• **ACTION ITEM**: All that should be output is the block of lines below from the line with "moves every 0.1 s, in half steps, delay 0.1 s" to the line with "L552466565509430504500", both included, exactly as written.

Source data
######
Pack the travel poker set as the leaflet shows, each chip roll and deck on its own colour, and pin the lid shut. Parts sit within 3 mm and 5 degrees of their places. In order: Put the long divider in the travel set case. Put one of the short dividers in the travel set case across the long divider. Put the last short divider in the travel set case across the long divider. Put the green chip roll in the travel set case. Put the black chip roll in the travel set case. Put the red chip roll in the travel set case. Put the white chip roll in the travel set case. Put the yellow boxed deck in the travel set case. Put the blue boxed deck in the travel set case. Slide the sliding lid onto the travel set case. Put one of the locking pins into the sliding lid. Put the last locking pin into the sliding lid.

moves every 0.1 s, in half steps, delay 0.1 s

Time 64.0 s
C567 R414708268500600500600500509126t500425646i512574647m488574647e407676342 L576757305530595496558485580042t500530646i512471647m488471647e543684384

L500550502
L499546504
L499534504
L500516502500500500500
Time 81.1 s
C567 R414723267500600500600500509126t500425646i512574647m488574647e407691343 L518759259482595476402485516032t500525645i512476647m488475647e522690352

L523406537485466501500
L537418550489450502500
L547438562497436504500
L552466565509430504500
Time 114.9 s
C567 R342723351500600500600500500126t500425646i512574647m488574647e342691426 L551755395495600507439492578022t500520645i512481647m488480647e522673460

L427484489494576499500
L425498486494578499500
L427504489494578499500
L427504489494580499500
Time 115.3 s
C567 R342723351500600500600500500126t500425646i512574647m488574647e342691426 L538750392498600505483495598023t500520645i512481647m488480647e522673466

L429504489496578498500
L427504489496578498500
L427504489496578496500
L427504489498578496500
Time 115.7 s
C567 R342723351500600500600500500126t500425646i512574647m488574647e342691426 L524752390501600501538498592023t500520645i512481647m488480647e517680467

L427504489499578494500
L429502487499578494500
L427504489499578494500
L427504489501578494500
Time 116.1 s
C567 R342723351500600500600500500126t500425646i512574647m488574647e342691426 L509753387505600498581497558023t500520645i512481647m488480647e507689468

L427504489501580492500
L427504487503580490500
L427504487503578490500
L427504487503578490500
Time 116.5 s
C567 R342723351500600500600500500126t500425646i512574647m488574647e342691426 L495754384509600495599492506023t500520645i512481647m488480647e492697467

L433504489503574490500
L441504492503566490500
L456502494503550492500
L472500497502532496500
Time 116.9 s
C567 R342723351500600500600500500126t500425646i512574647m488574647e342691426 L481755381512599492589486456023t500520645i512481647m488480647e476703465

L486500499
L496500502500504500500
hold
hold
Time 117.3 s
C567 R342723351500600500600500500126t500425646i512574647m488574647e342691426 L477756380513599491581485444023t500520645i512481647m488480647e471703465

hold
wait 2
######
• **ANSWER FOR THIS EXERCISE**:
moves every 0.1 s, in half steps, delay 0.1 s

Time 64.0 s
C567 R414708268500600500600500509126t500425646i512574647m488574647e407676342 L576757305530595496558485580042t500530646i512471647m488471647e543684384

L500550502
L499546504
L499534504
L500516502500500500500
Time 81.1 s
C567 R414723267500600500600500509126t500425646i512574647m488574647e407691343 L518759259482595476402485516032t500525645i512476647m488475647e522690352

L523406537485466501500
L537418550489450502500
L547438562497436504500
L552466565509430504500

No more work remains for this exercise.